Немедленно раздевшись, я лег в ледяные, но чистые простыни с печатями по углам и улетел в прошлое.
БРАТЬЯ-ПАСЕЧНИКИ
Их было два брата-близнеца — Тимур и Васил. Позже на русский манер их стали местные начальники называть Тима и Вася, хотя им, и Тиме и Васе, прошедшим Великую Отечественную войну, было уж за сорок.
Я с ними познакомился еще школьником, а подружился, когда наезжал на лето из города к родителям в начале шестидесятых студентом физмата, а затем и новоявленным инженером с военного завода № 22.
Они, конечно, были похожи и лицами, и статью: мосластые, круглоголовые, лысоватые, с ленивыми, словно слипающимися от счастливой сонной жизни на природе рыжими веками. Да и уши у них были рыжие, и волосенки на затылке, и на руках рыже-золотистое волосье.
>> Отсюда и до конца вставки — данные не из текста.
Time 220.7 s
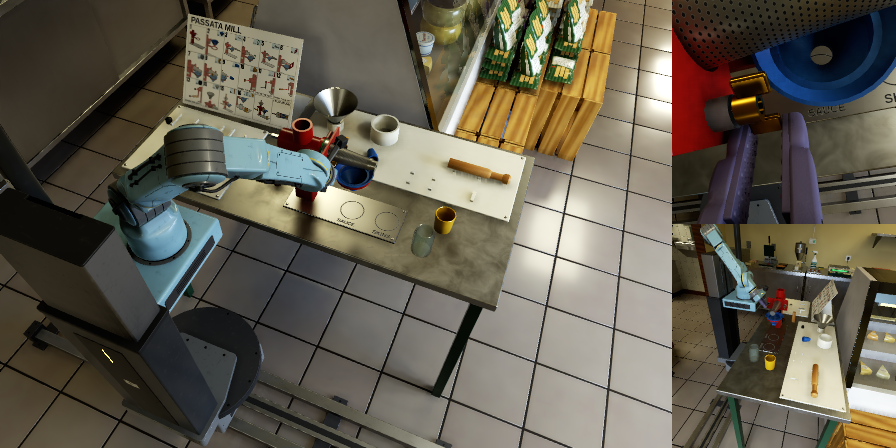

А вот глаза — пронзительно синие. Позже мать мне говорила, что не могут быть у татар очень уж синие глаза. Отец хмуро отмалчивался и лишь однажды зло крикнул:
— Могут, могут быть и у татар! И у башкир — вообще у всех!
— У башкир совсем другое дело, — начала было спорить с ним мать, надевая очки, обрадованная, что наш старый молчун встревает хоть в какой-то разговор.
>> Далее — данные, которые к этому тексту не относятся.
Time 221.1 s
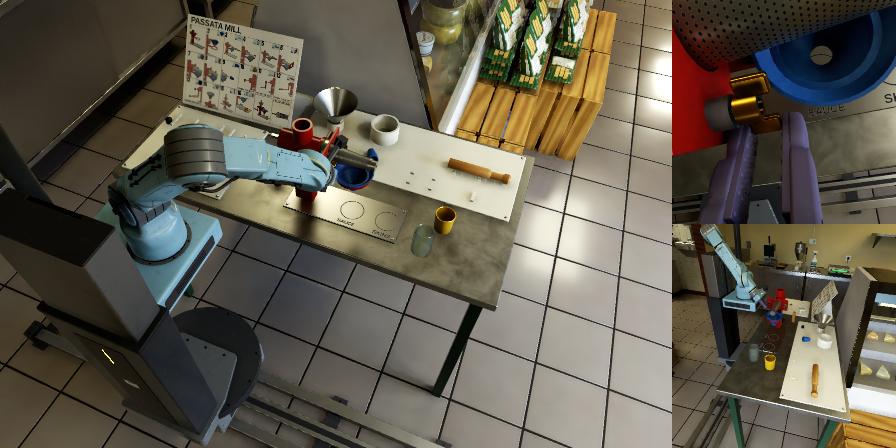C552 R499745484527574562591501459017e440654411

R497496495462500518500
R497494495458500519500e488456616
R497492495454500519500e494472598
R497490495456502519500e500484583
— Перестань! — обрезал отец. — Погубили хороших людей. А я не спас!
И вышел вон из дома, хлопнув дверью избы, а через секунду и звякнувшей всякими железками дверью сеней.
— Как ты мог спасти, дорогой мой? — только и пробормотала вслед мать. И развела руками, словно вешая на бечеву постиранную скатерть или простыню. — Никак...
Так вот, продолжаю. Ростом братья не вышли, у Тимура над ремнем нависало брюшко. Была у него прострелена левая рука, а у Васила, когда он по просьбе мальчишек задирал на животе рубашку, можно было увидеть, что вся кожа исполосована розовыми рубцами — такие рубцы бывают на жести после грубой электросварки.
— Меня сшивали, как порванное красное знамя, — охотно объяснял Васил детворе. — У меня желудок остался вот, с мой мизинец... И кишок там с гулькин нос. Вот у тебя, — он, хмыкая, тыкал пальцем в пузо любому из нас, — там метров десять, а у меня — всего метр! Вот вы едите, едите, едите... хлеб едите, рыбу едите, зерно жуете... много-много едите, да? И все это быстро уходит в землю, как у коровы... да? А мне хватает сто грамм хлеба, валлахи! — Он брал из-под не очень чистого полотенца (в каплях меда и соринках табака) краюху каравая и, откусив маленький кусок желтыми крепкими зубами, смыкал губы. Зажмурив васильковые глаза, жевал и жевал, жевал и жевал… — Вот! Когда я его совсим ужую... ты понимаешь, да? Только потом кушаю. Все идет в организм, никаких отходов! И еще два кусочка... и мне хватает.
— А мина не хватает... — похохатывал брат Тимур. — Живем один раза, зачим обижать сиба. Он и бал мало кушает. — Бал — это мед по-татарски. — Поэтому слабий. А я сильний. Смотри!..
Он подскакивал к брату и, пригнувшись, поднимал его над собой, как этажерку или тумбочку.
— Дело не в количестве. — Васил делал значительное лицо — приоткрывал оба глаза и снова их жмурил. — Мед — это письмо цветов. Вот ты, — он кивал мне, — пишешь письмо девушке Нагиме? Я все знаю... А цветы пишут письма людям... А пчелы носят.